Testimony submitted for the record by Bob Summersgill on the
"Criminal Code Amendments Act of 2010," B18-0963
To the Committee on Public Safety and the Judiciary, September 27, 2010

Chairman Mendelson:

Thank you for introducing this bill and the opportunity to testify on this legislation. Please add a new section to the bill repealing the “HIV Testing of Certain Criminal Offenders Act of 1995,” (D.C. Law 11-74, D.C. Official Code § 22-3901). The Act requires that people convicted of sexual assault—rape—to be tested for HIV antibodies and the results given to the victim. The victim is under no obligation to keep the results confidential. The Act fails to help the victims of sexual assault, violates medical privacy rights, and adds to the stigma of HIV and AIDS.

Helping the victim

The HIV Testing of Certain Criminal Offenders Act was designed to let a sexual assault victim know as early as possible if his or her assailant is infected with HIV, so that the victim could get treatment sooner or be relieved of that particular worry.

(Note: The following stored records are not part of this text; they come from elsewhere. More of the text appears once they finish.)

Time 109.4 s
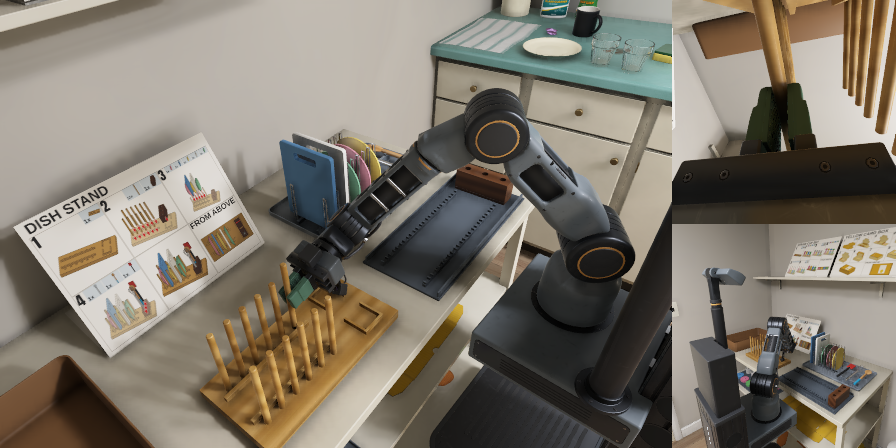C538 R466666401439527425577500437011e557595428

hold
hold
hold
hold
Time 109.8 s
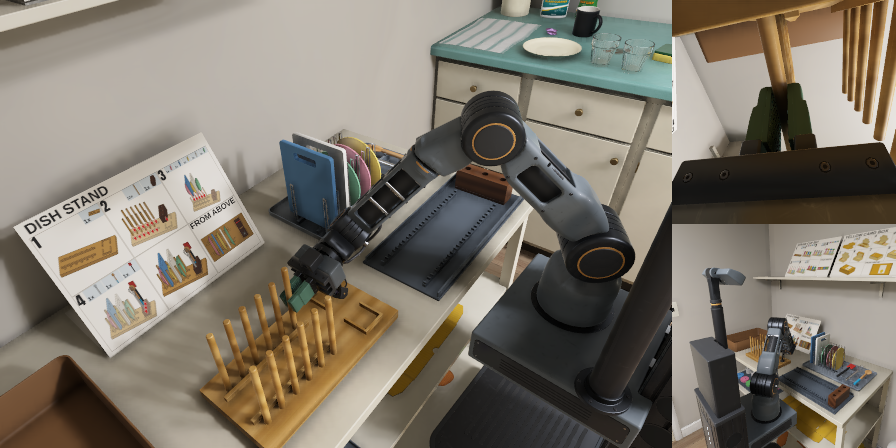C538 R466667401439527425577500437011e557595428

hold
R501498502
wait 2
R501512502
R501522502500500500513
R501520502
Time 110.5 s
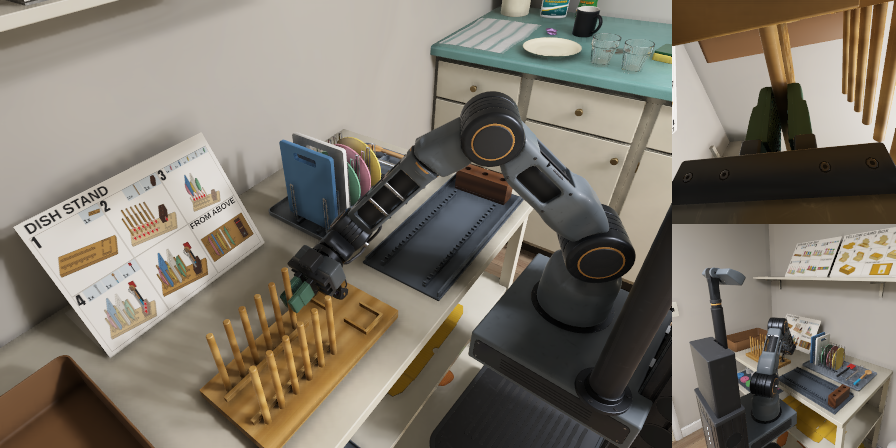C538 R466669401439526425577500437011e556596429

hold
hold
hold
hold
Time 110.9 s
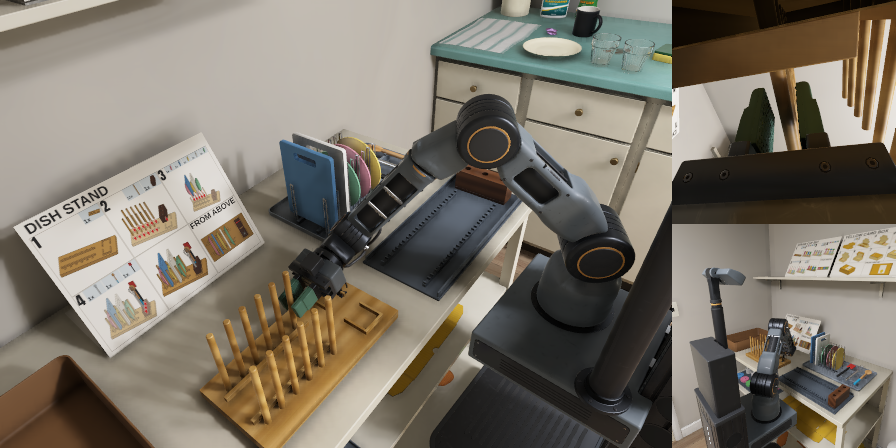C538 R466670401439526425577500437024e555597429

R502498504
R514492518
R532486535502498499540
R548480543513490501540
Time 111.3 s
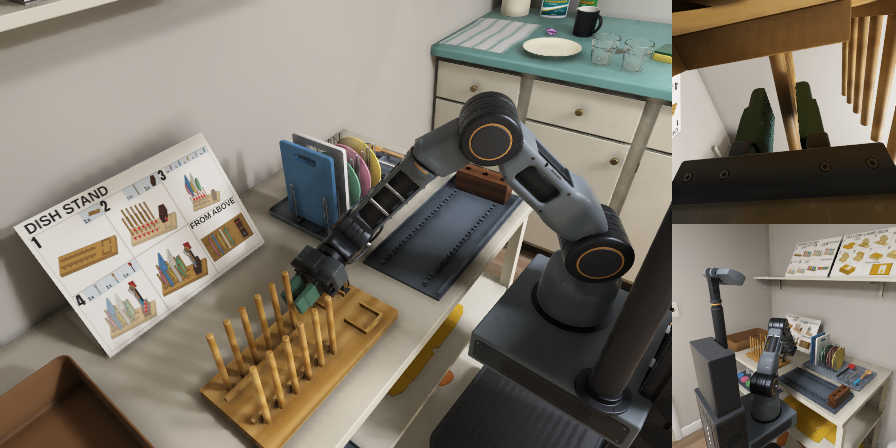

The medical advances of the past decade have completely changed the situation. In the early 1990s, there was no effective treatment for HIV. Testing was expensive; took weeks to get results; and because it looked for anti-bodies, was unreliable for the first 3 to 6 months after infection.

Today, we have effective treatments which make HIV a long-term, manageable disease. We have the technology to determine if a person has been infected shortly after infection. We also have post-exposure prophylactic drug regimens that can prevent HIV disease if taken within days after infection, especially within 24 hours. If intervention is too late, there is effective treatment to hold the virus in check for decades and decades with few side effects.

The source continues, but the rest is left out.